A supporter of the One Big Union movement, Winch played an instrumental role in organizing the BC Logger Workers Industrial Union.

He was an active member of various left-wing parties including the Socialist Party of Canada and the Independent Labour Party. He helped to re-establish the Socialist Party of Canada (British Columbia) in 1932, which then affiliated with the new Co-operative Commonwealth Federation. In the 1933 provincial election, Winch, his son Harold Winch, and five others were elected to the BC legislature as the first CCF MLAs.

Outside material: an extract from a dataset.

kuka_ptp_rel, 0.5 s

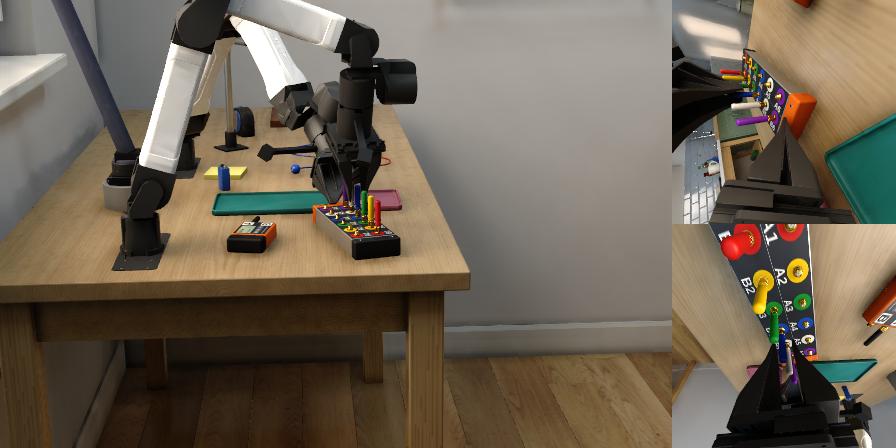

However, in 1936, the left/right divide within the CCF came into the open with the conflict between Winch and party house leader Robert Connell, that sparked an exodus after Connell was expelled. In 1938, Harold Winch was named leader.

In the 1940s, Winch was founder of the New Vista Society of Burnaby, whose mission was to provide housing for single women convalescing from mental illness. He also was a founder of the Association for the Protection of Fur-Bearing Animals.

Ernie Winch died on January 11, 1957. A Burnaby park is named after him.